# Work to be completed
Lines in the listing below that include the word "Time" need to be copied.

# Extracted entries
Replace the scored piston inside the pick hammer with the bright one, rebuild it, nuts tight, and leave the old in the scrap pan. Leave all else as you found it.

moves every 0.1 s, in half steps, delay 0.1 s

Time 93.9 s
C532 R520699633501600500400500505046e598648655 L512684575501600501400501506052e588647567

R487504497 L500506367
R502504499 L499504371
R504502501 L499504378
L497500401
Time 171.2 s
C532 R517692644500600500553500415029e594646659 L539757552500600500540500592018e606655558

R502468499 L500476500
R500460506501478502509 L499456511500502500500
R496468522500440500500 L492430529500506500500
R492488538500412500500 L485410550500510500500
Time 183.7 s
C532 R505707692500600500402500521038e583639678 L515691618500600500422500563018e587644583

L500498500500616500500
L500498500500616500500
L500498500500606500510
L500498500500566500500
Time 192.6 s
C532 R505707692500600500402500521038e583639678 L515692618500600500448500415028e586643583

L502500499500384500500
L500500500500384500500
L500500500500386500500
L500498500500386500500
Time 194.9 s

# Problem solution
Time 93.9 s
Time 171.2 s
Time 183.7 s
Time 192.6 s
Time 194.9 s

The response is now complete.